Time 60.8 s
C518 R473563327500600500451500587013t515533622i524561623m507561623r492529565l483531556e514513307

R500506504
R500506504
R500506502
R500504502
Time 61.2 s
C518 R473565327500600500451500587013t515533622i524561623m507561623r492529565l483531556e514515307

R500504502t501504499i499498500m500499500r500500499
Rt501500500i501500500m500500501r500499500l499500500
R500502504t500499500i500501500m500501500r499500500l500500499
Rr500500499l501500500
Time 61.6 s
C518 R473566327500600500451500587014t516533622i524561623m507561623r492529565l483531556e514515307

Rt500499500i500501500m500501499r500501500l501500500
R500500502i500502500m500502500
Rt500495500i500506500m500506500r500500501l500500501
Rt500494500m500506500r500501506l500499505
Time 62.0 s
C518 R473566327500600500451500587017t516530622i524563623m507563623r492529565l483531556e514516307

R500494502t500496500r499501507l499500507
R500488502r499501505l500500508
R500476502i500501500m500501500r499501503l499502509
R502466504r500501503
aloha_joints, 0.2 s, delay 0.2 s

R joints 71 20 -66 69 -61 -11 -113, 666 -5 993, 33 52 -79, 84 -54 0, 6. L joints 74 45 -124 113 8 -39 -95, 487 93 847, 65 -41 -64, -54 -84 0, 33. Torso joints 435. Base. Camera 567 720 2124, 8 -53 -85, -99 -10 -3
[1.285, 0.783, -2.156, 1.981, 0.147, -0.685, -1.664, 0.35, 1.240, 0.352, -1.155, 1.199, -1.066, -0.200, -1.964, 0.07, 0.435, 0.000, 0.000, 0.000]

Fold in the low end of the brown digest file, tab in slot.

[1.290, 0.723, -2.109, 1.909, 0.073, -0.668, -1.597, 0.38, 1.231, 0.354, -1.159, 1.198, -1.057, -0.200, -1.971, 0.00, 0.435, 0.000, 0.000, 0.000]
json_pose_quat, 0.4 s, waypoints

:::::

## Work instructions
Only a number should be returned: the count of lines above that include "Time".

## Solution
4